Até quando???

Quase aos setenta anos, faltando apenas alguns dias, indago: “até quando estarei por aqui”?

Acordando neste dia tão lindo. Céu azul, sol a brilhar, temperatura amena de primavera, no decorrer do dia deve esquentar.

Até quando, esta interrogação me alucina, poderei caminhar pelas próprias pernas, sem a ajuda de outrem, nesta caminhada até agora sem percalços, com a saúde ainda a me bafejar como o vento que neste exato momento não assopra, quem sabe quando irei me despedir do mundo, este mundo tão díspare, onde tantos têm tudo, ao revés do que acontece a maioria?

Este final de semana foi dedicado aos mortos.
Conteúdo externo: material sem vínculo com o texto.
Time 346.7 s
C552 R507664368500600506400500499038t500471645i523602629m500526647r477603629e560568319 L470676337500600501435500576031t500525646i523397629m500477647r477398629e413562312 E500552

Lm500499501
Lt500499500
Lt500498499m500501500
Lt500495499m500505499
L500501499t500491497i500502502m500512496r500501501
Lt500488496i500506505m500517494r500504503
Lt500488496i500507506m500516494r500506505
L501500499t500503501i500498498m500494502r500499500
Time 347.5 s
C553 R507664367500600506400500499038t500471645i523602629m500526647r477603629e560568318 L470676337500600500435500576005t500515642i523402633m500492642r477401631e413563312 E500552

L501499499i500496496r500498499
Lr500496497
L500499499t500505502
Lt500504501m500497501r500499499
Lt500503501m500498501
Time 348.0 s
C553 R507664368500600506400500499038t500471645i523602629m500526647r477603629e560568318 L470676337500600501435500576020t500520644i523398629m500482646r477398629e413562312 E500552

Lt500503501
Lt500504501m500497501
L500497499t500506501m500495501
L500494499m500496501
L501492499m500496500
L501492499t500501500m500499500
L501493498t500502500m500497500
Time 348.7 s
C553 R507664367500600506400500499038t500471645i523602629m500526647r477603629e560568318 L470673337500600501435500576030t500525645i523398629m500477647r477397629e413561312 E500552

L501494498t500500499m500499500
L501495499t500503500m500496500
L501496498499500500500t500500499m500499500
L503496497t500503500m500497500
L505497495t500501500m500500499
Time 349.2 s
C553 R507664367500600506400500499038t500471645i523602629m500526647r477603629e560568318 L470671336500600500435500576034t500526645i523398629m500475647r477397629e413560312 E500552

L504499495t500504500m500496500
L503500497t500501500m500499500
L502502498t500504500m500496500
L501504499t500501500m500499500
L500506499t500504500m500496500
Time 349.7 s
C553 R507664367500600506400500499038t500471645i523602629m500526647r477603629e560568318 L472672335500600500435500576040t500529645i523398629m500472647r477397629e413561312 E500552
Dia dois fui ao campo santo. Ali pranteei meus pais. Depositei flores sobre aquela lápide cinzenta. As flores murcharam. Como nossos corpos um dia murcharão.

Até quando, por vezes questiono, poderei acordar cedo, caminhar ao meu consultório, retratar o cotidiano, exercer esta profissão que até hoje me encanta, até um dia quando meu tirocínio não se tornar tão claro, meus dedos não forem capazes de digitar com tal velocidade, minhas pernas fraquejarem, e meu coração parar de bater. Para tudo isso ainda não tenho a resposta. E não a procuro.

Até quando, me pergunto, poderei amparar meus netos, acompanhar-lhes a trajetória, ir com eles a escola, até se tornarem pessoas felizes como eu tento ser.

Até quando, mais uma vez indago, poderei me exercitar ao cair das tardes, naquela academia que me faz tão bem?

As penas ainda as tenho fortes o bastante para me levarem aonde desejo. O fôlego se mostra em dia. A visão não carece de óculos para escrever o que minha inspiração dita.

Mas até quando?

Amanhã, depois de outro amanhã, estarei setentando. Novembro ainda está começando. Mais um ano logo termina.

E até quando poderei conviver com amigos. Já que tantos não mais estão ao meu lado. E já partiram rumo ao infinito.

Quantos até quando fazem parte de minhas indefinições.

E eles ainda estarão presentes. Até quando me despedir da vida. Vida esta que em contrapartida desejo que faça parte de mim desde que tenha saúde suficiente para pensar com clarividência. Fazer apenas o que me apraz. E consiga viver em paz comigo mesmo.

Até quando, por fim me questiono, estarei apto a exercer a medicina, esta ciência tão especial, embora tentem tirar dela o brilho.

Até quando, neste quatro de novembro, dia lindo, quente, sol a pino, poderei abraçar meus meninos, hoje são três. Amanhã estarão bem maiores que seu avô.

Até no presente momento me sinto a vontade. E ainda tenho desejos de viver muitos anos mais. Desde que a saúde não me abandone. A inspiração não claudique. O amor que sinto pela vida não se transforme em mais uma desesperança que meus sonhos não se concretizem.

Sonhar ainda sonho. Até quando? Nem mais sei.